Here is the stack after fprev
and fcurr
have been initialized.
+----------------+
| Stack |
+----------------+
| return address | <- base (e.g. $01FF) <- SP+5
| n | <- base - $2 (e.g. $01FD) <- SP+3
| fprev | <- base - $3 (e.g. $01FC) <- SP+2
| fcurr | <- base - $4 (e.g. $01FB) <- SP+1
| ----- | <- base - $5 (e.g. $01FA) <- SP
+----------------+
Right away, we can define useful offsets for our stack variables. Since SP
always points to the address below the last element, we have an offset of:
- +1 for
fcurr
; - +2 for
fprev
; - +3 for
n
; - +5 for the return address (since it’s 2 bytes long).
However, since the stack pointer only stores the lower byte of the stack
address, we must store the higher byte $01
together with the offset, such that
SP + offset
yields the correct address. Therefore, the offsets become:
define fcurr_offset $0101
define fprev_offset $0102
define N_offset $0103
define retaddr_offs $0105
The Assembly Code
We can now begin writing the assembly program. First, let’s handle the
initialization of fprev
and fcurr
.
fib:
PHA ; push n to stack
LDA #0 ; fprev = 0
PHA ; push fprev to stack
LDA #1 ; fcurr = 1
PHA ; push fcurr to stack
TSX ; store stack ptr SP in X
LDY #2 ; load initial loop index i = 2 in Y
You might’ve noticed that we set the initial loop index to 2
instead of 3
as in
the C code.
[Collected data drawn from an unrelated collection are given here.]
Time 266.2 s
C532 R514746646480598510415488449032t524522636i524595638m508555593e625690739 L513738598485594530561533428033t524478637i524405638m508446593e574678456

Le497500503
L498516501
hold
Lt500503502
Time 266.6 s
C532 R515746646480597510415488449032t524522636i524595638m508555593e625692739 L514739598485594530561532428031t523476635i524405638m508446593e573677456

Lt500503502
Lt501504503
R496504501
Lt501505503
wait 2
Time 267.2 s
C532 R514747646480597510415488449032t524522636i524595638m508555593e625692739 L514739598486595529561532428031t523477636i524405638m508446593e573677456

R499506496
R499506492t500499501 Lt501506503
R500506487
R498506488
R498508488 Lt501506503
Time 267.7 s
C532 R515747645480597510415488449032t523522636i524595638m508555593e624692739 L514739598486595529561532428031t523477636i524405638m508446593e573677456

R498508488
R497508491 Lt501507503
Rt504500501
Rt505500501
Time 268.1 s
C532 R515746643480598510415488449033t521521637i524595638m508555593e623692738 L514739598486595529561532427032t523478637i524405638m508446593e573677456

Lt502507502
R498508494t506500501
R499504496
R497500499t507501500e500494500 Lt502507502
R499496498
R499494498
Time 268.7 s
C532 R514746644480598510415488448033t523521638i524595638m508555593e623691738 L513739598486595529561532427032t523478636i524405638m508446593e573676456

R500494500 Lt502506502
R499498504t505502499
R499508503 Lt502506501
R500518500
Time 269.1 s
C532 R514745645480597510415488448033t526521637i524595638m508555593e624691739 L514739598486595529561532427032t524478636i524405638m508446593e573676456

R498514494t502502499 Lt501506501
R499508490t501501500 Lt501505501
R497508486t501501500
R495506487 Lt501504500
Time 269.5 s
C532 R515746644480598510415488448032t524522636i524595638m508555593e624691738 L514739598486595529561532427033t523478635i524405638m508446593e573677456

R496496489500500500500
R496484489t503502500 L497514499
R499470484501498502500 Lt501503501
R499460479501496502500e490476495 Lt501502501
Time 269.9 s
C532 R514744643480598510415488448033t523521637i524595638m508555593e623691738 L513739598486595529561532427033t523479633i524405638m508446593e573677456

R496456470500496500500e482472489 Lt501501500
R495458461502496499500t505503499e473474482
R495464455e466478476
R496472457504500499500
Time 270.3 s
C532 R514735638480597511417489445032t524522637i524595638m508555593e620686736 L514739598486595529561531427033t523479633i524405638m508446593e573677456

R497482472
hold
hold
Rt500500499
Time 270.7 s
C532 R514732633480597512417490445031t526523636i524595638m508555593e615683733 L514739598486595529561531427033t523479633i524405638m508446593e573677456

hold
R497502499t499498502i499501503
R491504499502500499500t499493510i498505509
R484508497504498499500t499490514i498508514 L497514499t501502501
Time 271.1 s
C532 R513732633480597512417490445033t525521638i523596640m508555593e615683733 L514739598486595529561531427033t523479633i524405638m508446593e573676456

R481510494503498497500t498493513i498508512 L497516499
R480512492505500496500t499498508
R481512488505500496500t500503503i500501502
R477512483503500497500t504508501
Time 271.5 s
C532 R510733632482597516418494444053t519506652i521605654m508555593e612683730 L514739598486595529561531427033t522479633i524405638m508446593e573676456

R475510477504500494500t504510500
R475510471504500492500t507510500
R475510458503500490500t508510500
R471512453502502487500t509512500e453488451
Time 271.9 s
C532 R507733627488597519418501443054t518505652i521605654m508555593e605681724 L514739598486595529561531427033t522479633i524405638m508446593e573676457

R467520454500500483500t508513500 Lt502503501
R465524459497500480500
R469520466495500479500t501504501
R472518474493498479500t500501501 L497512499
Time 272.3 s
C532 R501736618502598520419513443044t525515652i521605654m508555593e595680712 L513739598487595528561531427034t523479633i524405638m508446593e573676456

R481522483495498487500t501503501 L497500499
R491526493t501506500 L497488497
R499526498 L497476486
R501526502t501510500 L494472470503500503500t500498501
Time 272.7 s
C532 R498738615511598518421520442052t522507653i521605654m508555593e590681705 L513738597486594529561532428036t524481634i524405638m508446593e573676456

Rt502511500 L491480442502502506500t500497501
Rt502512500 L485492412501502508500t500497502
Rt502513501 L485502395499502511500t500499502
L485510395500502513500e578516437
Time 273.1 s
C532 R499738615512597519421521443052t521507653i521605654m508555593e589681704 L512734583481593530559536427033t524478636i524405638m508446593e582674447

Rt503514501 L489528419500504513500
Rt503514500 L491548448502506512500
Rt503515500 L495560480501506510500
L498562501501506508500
We’re going to implement the equivalent for-loop for(int i = 2; i < n; i++)
, because it’s easier to quit a loop on i==n
in 6502 than on i > n
.
Note that we’ve also stored SP
in X
(after setting up the stack completely).
This is needed because there is no stack-relative addressing in 6502, which
means we can’t access, say, SP + offset
with an instruction like
LDA offset, SP
. However, there is X
-relative addressing, so we can
write LDA offset, X
and the value at X + offset
will be loaded in A
.
We can now continue with the loop body.
loop:
; i == n?
TYA ; transfer Y to A for comparison
CMP N_offset, X ; if i == n?
BEQ done ; then done
; else, continue with loop
; fcurr = fprev + fcurr
LDA fcurr_offset, X ; A = fcurr
ADC fprev_offset, X ; A = A + fprev == fcurr + fprev
STA fcurr_offset, X ; fcurr = fcurr + prev
; fprev = fcurr - fprev
SEC ; set carry for subtraction
LDA fcurr_offset, X ; A = fcurr
SBC fprev_offset, X ; A = A - fprev == fcurr - fprev
STA fprev_offset, X ; fprev = fcurr - fprev
INY ; increment i (i++)
JMP loop ; go to loop start
Finally, we can write the last block done
(which corresponds to return fcurr
). It is here we gain an appreciation for higher-level languages.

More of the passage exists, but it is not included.